In a recent interview with U.S. News, tax reform advocate Grover Norquist shared three keys to becoming a leader in any high-pace environment: Work hard, do not whine and know where you are going.

Let’s explore those three keys.

Work Hard

This is no secret. Succeeding in real estate [really, in any endeavor] depends on working hard. It’s the prinicple of critical mass: 90 percent of a plane’s fuel is spent getting it up to altitude. But once it’s in the air, it pretty much coasts.

This doesn’t mean you won’t work hard AFTER you become a leader in your market. You may work just as hard. But you won’t feel like you’re swimming up stream. You’ll feel like you’re floating down it.

Now, one of the biggest obstacles is overcoming procrastination. It’s usually that initial push over inertia. If that’s you, try this 10-step method.

No Whining

Whether you simply don’t have any leads coming in or you are frustrated with home owners or can’t stand the thought of cold calling, do not complain. Just shut up and do it.

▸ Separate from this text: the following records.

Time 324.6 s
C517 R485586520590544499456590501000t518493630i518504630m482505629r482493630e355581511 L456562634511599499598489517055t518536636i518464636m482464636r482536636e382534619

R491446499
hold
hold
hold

All of these components of buying and selling real estate are things you must do. So grow that thick hide so rejection can bounce right off you. Criticism can easily deflect away from you.

Where Are You Going

As I’ve said before, happy endings are product of hard work. And good plans. Where you confront the brutal facts. Doing this can be the difference between a good ending and a bad one.

See the ending. And tolerate no deviation.

Leave a comment if this post was helpful or if you have anything you’d like to add. And if you like what you read, subscribe to the Real Estate Marketing Blog.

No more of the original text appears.